The AFC will farm out critical infrastructure to private sector, sell fibre optic cable

Dear Editor,

Adversity can be a great motivator and the period of economic adversity under the Bharrat Jagdeo /Janet Jagan rulership clearly brought out the worst of Guyana economically, politically and socially.  They can speak as much untruth as they want on the PPP platform, but nothing will wash away the facts.  The facts revealed that for several years under the Hoyte /Cheddi Jagan rulership, Guyana enjoyed one of the fastest growth rates in the Western Hemisphere and among its peers in the Low Income countries.  However, with the arrival of Janet Jagan and her creation, Bharrat Jagdeo, economic activity dramatically slowed  to an average of 1.6% (between 1998 –2010), as compared to the Hoyte/Cheddi era (1991-1997) when average economic growth was 7.1%.

In these times of great adversity, we have found ourselves on the verge of an Alliance For Change (AFC) Government which has a clear Action Plan to return Guyana to growth rates of 7-8% within 3 years as so clearly articulated by Dr Tarron Khemraj at the Pegasus. At the macro-economic level, restoring growth levels of 7-8% will require an AFC Government taking the hard steps to address the fundamentals that the Ramotar cabal so miserably failed at, including fostering greater investment and savings, speeding-up an orderly process of replacing State investment with private investment, increasing labour participation rates (the importance of our 20% salary increase), and reducing structural fiscal deficits before the end of the 5 year term.

The AFC Government plans to incentivize businesses to use private equity to support critical new infrastructure investment such as the Linden to Lethem Road and the Deep Water Harbour.  The goal of the AFC is to reignite a virtuous cycle of value-added growth, increased productivity, and accelerated job creation.

The division of labour is clear: if policy makers remove barriers that act as a disincentive to invest, as well as create the conditions in which business can thrive, the private sector will provide the skills and capital to deliver the innovation the country needs.  Areas of opportunity we in the AFC see include: Bring private capital to public works.  Most of our medium term infrastructure works on page 8 of our Action Plan will be farmed out to our local private sector and the international private sector especially companies from the ABC (America, Britain and Canada) and BRICS (Brazil, Russia, India, China and South Africa) countries to take over these projects to seismically transform the infrastructure of the nation, offering them as a compensation for the risks taken, a competitive return on their capital.

Strengthen our IT platform – We shall sell the Government IT fiber optic cable from Brazil to the highest bidder.  This action will empower Digicel, GT&T and any other telecommunication giants to compete on a level playing field to expand IT services using the latest technology.  This strategy will be used to drive performance to facilitate the innovation to meet the global demand for these services that will be provided by Guyanese at a fee.  There is a tremendous amount of jobs to be created and income to be made for the nation from this sector and unfortunately the Jagdeo regime was clueless at the highest levels in tapping this sector fast enough.

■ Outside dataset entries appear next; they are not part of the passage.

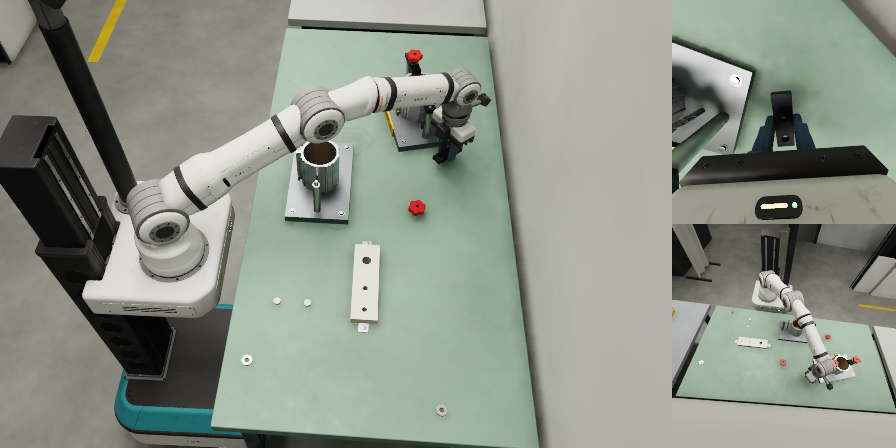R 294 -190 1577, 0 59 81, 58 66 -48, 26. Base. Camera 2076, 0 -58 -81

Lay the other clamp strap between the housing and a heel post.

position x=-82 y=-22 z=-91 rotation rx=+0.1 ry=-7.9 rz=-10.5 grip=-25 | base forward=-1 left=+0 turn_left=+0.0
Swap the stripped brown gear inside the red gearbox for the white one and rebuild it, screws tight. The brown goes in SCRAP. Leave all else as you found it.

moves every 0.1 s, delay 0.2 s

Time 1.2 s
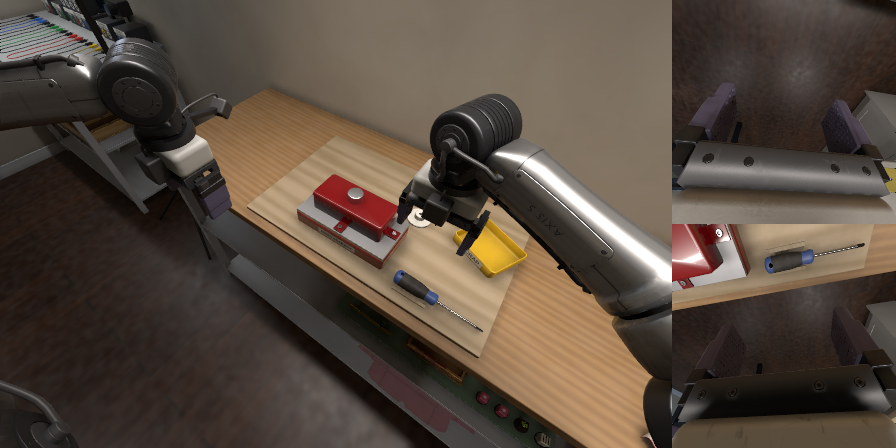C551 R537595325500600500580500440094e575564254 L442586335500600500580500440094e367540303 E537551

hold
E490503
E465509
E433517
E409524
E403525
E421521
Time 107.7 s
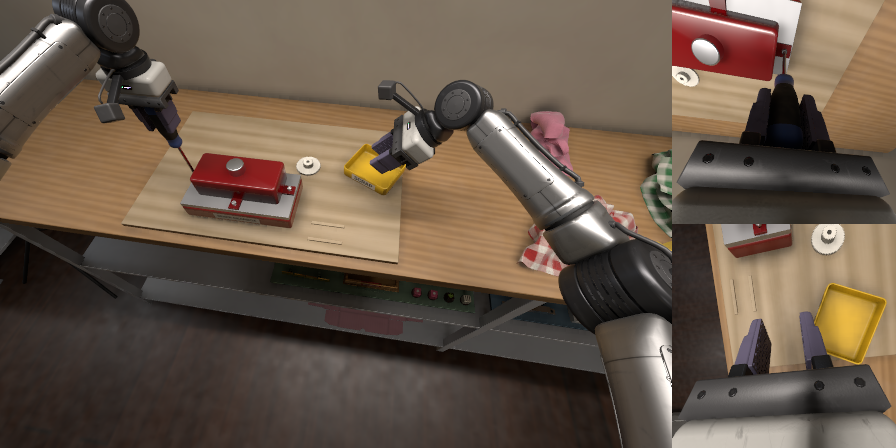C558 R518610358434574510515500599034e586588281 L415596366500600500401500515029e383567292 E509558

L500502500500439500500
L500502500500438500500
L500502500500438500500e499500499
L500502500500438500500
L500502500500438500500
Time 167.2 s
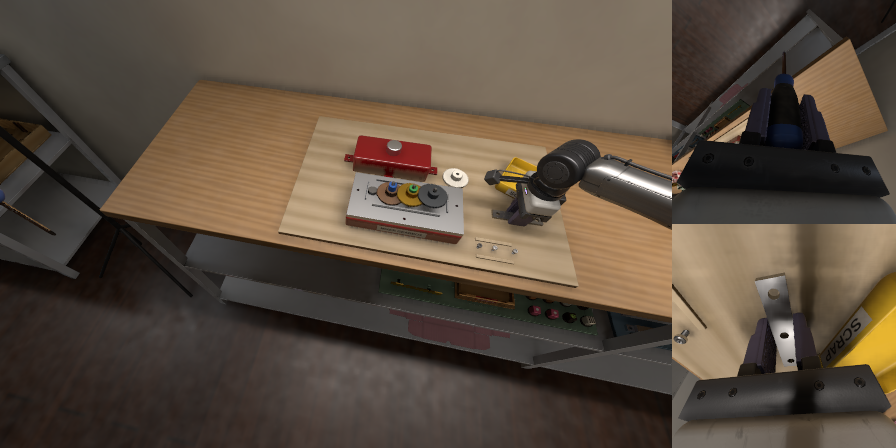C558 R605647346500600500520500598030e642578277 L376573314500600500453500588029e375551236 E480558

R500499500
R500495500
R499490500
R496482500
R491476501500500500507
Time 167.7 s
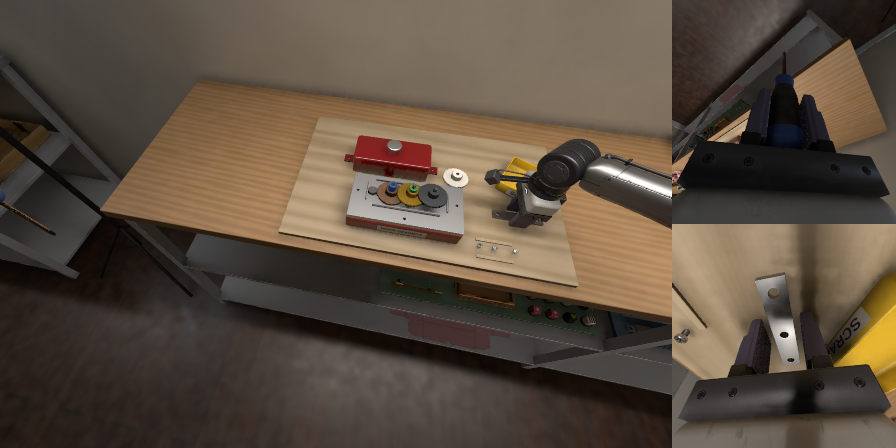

This has manifested itself in them shelving the required Telecommuni-cation Reform Laws needed to drive this vision leading to much economic growth.  Well the AFC will unleash that  potential.

Meet the resource-productivity imperative. As BRICS countries get wealthier, their middle class grows, demanding more of everything.

Right now China has a demand for 200 million new pork bellies.  If Guyana can produce just 1 million of that demand in Region 10, process and package it, can you imagine how much wealth we can create for the citizens of Region 10? Resource productivity—that is, increasing output for every unit of resource input—is a pre-requisite for success.  Guyana has to stop producing raw sugar, paddy and bauxite and graduate to refined sugar, ethanol, rice products like rice cakes, rice cereal and alumina to truly enhance our wealth potential multiple fold.  All of these plans are clearly outlined in the AFC Action Plan.

Close the skills gap – Guyana has to stop promoting students who fail their exams like what the PPP is doing today and use an alternative system to unleash the potential of these children.  Guyana has to produce university graduates that the market needs by using incentives like full scholarships in fields like engineering, agriculture and the sciences to propel the nation into a value added economy.

It is not just the young that need to be trained appropriately, we will need to retrain some of the older workers in new skills like IT skills to migrate to the fields where there are many jobs.

Ultimately, the only dependable way to encourage students to develop skills in these growth areas is for companies to make these careers more attractive (by raising starting salaries, for example).

Build public–private partnerships  – Governments need their own productivity revolution and that is why we in the AFC will be making the first move by raising public sector salaries by 20% to incentivize the State workers to make the second move in raising their productivity.